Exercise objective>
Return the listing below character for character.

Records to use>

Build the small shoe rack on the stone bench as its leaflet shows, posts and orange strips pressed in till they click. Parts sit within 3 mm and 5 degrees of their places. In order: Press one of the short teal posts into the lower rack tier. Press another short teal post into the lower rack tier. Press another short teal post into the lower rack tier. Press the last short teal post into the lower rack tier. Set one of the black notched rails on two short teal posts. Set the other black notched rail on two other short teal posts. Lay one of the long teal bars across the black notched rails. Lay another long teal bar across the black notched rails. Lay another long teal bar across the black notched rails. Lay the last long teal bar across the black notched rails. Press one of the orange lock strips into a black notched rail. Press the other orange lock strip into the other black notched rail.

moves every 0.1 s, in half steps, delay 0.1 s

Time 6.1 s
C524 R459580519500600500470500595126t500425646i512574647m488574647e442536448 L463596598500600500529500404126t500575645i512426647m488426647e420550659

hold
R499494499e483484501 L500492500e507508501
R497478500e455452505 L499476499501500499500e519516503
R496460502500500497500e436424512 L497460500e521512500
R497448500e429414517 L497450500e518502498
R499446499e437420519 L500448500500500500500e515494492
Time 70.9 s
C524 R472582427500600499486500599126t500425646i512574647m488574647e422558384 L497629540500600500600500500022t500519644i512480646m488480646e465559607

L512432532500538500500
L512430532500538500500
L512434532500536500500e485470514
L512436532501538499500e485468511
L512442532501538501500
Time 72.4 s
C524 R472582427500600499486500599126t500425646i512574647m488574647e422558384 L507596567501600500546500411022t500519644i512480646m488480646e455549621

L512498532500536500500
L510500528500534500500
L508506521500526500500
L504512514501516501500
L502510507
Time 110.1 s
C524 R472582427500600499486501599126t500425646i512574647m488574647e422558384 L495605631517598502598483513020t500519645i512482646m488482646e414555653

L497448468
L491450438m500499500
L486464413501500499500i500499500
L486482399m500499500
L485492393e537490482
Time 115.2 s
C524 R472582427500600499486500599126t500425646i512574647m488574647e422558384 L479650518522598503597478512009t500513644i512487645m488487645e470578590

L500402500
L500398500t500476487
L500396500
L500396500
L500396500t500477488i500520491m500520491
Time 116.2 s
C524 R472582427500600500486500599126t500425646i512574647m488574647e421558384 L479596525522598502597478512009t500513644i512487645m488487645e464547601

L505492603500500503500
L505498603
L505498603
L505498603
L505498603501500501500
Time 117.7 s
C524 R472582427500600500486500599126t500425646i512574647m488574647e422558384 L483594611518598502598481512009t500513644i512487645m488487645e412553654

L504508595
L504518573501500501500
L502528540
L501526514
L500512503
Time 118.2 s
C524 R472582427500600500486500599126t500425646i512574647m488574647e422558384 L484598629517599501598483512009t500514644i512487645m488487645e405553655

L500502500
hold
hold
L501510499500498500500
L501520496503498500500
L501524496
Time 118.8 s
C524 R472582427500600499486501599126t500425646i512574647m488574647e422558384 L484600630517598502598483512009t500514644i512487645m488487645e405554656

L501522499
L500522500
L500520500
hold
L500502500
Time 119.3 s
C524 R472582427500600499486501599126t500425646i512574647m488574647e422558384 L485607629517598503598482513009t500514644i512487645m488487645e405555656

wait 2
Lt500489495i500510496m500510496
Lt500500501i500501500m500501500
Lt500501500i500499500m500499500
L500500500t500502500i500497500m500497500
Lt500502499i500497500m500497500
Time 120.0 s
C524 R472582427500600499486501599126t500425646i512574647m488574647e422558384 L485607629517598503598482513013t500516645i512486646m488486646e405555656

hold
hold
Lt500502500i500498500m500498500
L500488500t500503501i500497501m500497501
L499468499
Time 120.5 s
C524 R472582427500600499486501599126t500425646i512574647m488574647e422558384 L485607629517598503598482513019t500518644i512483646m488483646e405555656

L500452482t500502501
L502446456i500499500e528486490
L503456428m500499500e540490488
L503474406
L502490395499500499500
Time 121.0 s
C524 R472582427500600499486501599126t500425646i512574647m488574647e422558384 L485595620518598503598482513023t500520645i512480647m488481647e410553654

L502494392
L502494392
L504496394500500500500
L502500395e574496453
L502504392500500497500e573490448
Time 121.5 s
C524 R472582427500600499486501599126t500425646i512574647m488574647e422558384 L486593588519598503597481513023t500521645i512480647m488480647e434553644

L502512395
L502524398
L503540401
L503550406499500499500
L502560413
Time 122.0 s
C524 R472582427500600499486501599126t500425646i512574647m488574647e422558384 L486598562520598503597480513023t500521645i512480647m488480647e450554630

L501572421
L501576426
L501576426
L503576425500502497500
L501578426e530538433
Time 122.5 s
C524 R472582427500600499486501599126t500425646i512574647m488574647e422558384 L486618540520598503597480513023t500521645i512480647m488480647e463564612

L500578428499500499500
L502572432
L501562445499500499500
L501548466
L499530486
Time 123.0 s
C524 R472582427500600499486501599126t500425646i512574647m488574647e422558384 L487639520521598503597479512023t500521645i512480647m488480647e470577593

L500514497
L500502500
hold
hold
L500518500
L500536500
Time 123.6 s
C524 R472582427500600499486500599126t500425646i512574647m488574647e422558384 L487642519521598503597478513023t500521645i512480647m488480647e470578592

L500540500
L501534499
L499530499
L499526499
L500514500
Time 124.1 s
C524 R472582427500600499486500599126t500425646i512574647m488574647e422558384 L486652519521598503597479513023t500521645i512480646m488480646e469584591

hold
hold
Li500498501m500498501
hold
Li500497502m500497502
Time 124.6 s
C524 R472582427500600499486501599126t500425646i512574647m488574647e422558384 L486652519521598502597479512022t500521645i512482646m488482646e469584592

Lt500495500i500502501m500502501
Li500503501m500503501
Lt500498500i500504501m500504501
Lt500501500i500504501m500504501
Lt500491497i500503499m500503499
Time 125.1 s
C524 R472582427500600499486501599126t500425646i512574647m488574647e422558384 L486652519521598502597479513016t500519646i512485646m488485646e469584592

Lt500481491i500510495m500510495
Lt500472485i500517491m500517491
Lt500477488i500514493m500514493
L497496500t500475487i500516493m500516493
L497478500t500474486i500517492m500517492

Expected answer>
Build the small shoe rack on the stone bench as its leaflet shows, posts and orange strips pressed in till they click. Parts sit within 3 mm and 5 degrees of their places. In order: Press one of the short teal posts into the lower rack tier. Press another short teal post into the lower rack tier. Press another short teal post into the lower rack tier. Press the last short teal post into the lower rack tier. Set one of the black notched rails on two short teal posts. Set the other black notched rail on two other short teal posts. Lay one of the long teal bars across the black notched rails. Lay another long teal bar across the black notched rails. Lay another long teal bar across the black notched rails. Lay the last long teal bar across the black notched rails. Press one of the orange lock strips into a black notched rail. Press the other orange lock strip into the other black notched rail.

moves every 0.1 s, in half steps, delay 0.1 s

Time 6.1 s
C524 R459580519500600500470500595126t500425646i512574647m488574647e442536448 L463596598500600500529500404126t500575645i512426647m488426647e420550659

hold
R499494499e483484501 L500492500e507508501
R497478500e455452505 L499476499501500499500e519516503
R496460502500500497500e436424512 L497460500e521512500
R497448500e429414517 L497450500e518502498
R499446499e437420519 L500448500500500500500e515494492
Time 70.9 s
C524 R472582427500600499486500599126t500425646i512574647m488574647e422558384 L497629540500600500600500500022t500519644i512480646m488480646e465559607

L512432532500538500500
L512430532500538500500
L512434532500536500500e485470514
L512436532501538499500e485468511
L512442532501538501500
Time 72.4 s
C524 R472582427500600499486500599126t500425646i512574647m488574647e422558384 L507596567501600500546500411022t500519644i512480646m488480646e455549621

L512498532500536500500
L510500528500534500500
L508506521500526500500
L504512514501516501500
L502510507
Time 110.1 s
C524 R472582427500600499486501599126t500425646i512574647m488574647e422558384 L495605631517598502598483513020t500519645i512482646m488482646e414555653

L497448468
L491450438m500499500
L486464413501500499500i500499500
L486482399m500499500
L485492393e537490482
Time 115.2 s
C524 R472582427500600499486500599126t500425646i512574647m488574647e422558384 L479650518522598503597478512009t500513644i512487645m488487645e470578590

L500402500
L500398500t500476487
L500396500
L500396500
L500396500t500477488i500520491m500520491
Time 116.2 s
C524 R472582427500600500486500599126t500425646i512574647m488574647e421558384 L479596525522598502597478512009t500513644i512487645m488487645e464547601

L505492603500500503500
L505498603
L505498603
L505498603
L505498603501500501500
Time 117.7 s
C524 R472582427500600500486500599126t500425646i512574647m488574647e422558384 L483594611518598502598481512009t500513644i512487645m488487645e412553654

L504508595
L504518573501500501500
L502528540
L501526514
L500512503
Time 118.2 s
C524 R472582427500600500486500599126t500425646i512574647m488574647e422558384 L484598629517599501598483512009t500514644i512487645m488487645e405553655

L500502500
hold
hold
L501510499500498500500
L501520496503498500500
L501524496
Time 118.8 s
C524 R472582427500600499486501599126t500425646i512574647m488574647e422558384 L484600630517598502598483512009t500514644i512487645m488487645e405554656

L501522499
L500522500
L500520500
hold
L500502500
Time 119.3 s
C524 R472582427500600499486501599126t500425646i512574647m488574647e422558384 L485607629517598503598482513009t500514644i512487645m488487645e405555656

wait 2
Lt500489495i500510496m500510496
Lt500500501i500501500m500501500
Lt500501500i500499500m500499500
L500500500t500502500i500497500m500497500
Lt500502499i500497500m500497500
Time 120.0 s
C524 R472582427500600499486501599126t500425646i512574647m488574647e422558384 L485607629517598503598482513013t500516645i512486646m488486646e405555656

hold
hold
Lt500502500i500498500m500498500
L500488500t500503501i500497501m500497501
L499468499
Time 120.5 s
C524 R472582427500600499486501599126t500425646i512574647m488574647e422558384 L485607629517598503598482513019t500518644i512483646m488483646e405555656

L500452482t500502501
L502446456i500499500e528486490
L503456428m500499500e540490488
L503474406
L502490395499500499500
Time 121.0 s
C524 R472582427500600499486501599126t500425646i512574647m488574647e422558384 L485595620518598503598482513023t500520645i512480647m488481647e410553654

L502494392
L502494392
L504496394500500500500
L502500395e574496453
L502504392500500497500e573490448
Time 121.5 s
C524 R472582427500600499486501599126t500425646i512574647m488574647e422558384 L486593588519598503597481513023t500521645i512480647m488480647e434553644

L502512395
L502524398
L503540401
L503550406499500499500
L502560413
Time 122.0 s
C524 R472582427500600499486501599126t500425646i512574647m488574647e422558384 L486598562520598503597480513023t500521645i512480647m488480647e450554630

L501572421
L501576426
L501576426
L503576425500502497500
L501578426e530538433
Time 122.5 s
C524 R472582427500600499486501599126t500425646i512574647m488574647e422558384 L486618540520598503597480513023t500521645i512480647m488480647e463564612

L500578428499500499500
L502572432
L501562445499500499500
L501548466
L499530486
Time 123.0 s
C524 R472582427500600499486501599126t500425646i512574647m488574647e422558384 L487639520521598503597479512023t500521645i512480647m488480647e470577593

L500514497
L500502500
hold
hold
L500518500
L500536500
Time 123.6 s
C524 R472582427500600499486500599126t500425646i512574647m488574647e422558384 L487642519521598503597478513023t500521645i512480647m488480647e470578592

L500540500
L501534499
L499530499
L499526499
L500514500
Time 124.1 s
C524 R472582427500600499486500599126t500425646i512574647m488574647e422558384 L486652519521598503597479513023t500521645i512480646m488480646e469584591

hold
hold
Li500498501m500498501
hold
Li500497502m500497502
Time 124.6 s
C524 R472582427500600499486501599126t500425646i512574647m488574647e422558384 L486652519521598502597479512022t500521645i512482646m488482646e469584592

Lt500495500i500502501m500502501
Li500503501m500503501
Lt500498500i500504501m500504501
Lt500501500i500504501m500504501
Lt500491497i500503499m500503499
Time 125.1 s
C524 R472582427500600499486501599126t500425646i512574647m488574647e422558384 L486652519521598502597479513016t500519646i512485646m488485646e469584592

Lt500481491i500510495m500510495
Lt500472485i500517491m500517491
Lt500477488i500514493m500514493
L497496500t500475487i500516493m500516493
L497478500t500474486i500517492m500517492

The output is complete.